As nossas autoridades decidiram constituir o prof. Manuel Pinho arguido num processo penal relacionado com a EDP. Ao que é referido pelo seu advogado, fizeram-no sem o interrogar, sem dizer em concreto por que razão o fizeram, quais as imputações que produziram ou os indícios em que as fundamentam. Em síntese, lançaram a suspeita gravíssima de corrupção sobre um cidadão sem lhe dizer porquê, quando e por quem. E sem lhe dar oportunidade de se defender.
O Ministério Público seguiu o guião que a sua Direção criou para estas operações. Primeiro, torna públicas as buscas que efetuou e os arguidos que constituiu. Depois, expõe a narrativa que durante anos a Direita política invocou. Finalmente, divulga os relatos em que se fundamenta - denúncias anónimas alimentadas por depoimentos de adversários políticos do visado. Lançadas as suspeitas públicas, já nada mais interessa. Indícios, factos ou provas, nada vem ao caso. O trabalho está feito: a suspeita alimenta a festança mediática.
Neste caso, há um pormenor a mais. Segundo os relatos da Imprensa, o próprio Ministério Público invoca como propósito para a constituição de arguido a interrupção do prazo de prescrição. Acontece que esta razão não consta no Código de Processo Penal como razão pela qual um cidadão possa ser constituído arguido - isto é, formalmente suspeito. Fazê-lo com esse objetivo é como se a constituição de arguido pudesse servir não para investigar suspeitas atuais, mas para investigar eventuais suspeitas futuras: arguido por prevenção.
Este comportamento ilícito nada tem de pontual - é uma cultura. A ideia parece ser a de que se violarmos continuadamente e durante muito tempo a lei penal, os cidadãos habituam-se.
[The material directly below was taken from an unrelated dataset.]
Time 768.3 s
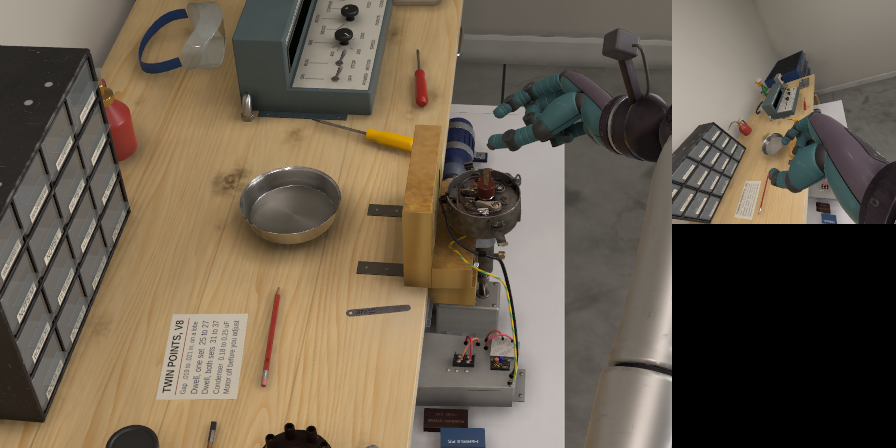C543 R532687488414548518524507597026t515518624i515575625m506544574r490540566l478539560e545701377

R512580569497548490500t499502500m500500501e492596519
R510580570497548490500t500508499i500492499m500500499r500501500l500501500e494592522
É como se o direito penal progredisse por violações. Por medo, por indiferença, por conveniência, o país acaba por aceitar. A malícia jurídica destes comportamentos é conhecida por quem sabe que há outro tipo de assassinato para além do punhal e do golpe de mão. A acusação tem que ser provada e pode ser derrubada; a suspeita perdura - justamente porque é vaga, indeterminada e, não raro, sequer conhecida. Afinal, quem se pode defender de uma suspeita que não conhece? Eis, portanto, o Ministério Público no local que mais lhe agrada - lançar a suspeita e nada mais fazer, a não ser prorrogar prazos indefinidamente.
Pela minha parte, o que tenho a dizer é que isto me diz respeito. Diz-me respeito porque Manuel Pinho é um homem honesto, que foi meu ministro e fez parte de um Governo que mudou para sempre o paradigma da dependência externa energética do país, com a aposta que fizemos nas energias renováveis. Diz-me respeito porque está a ser vítima de uma suspeita ilegítima e não fundamentada. Mas diz-me principalmente respeito como cidadão. Esta atuação do Ministério Publico é exatamente aquilo que aparenta: um abuso de autoridade.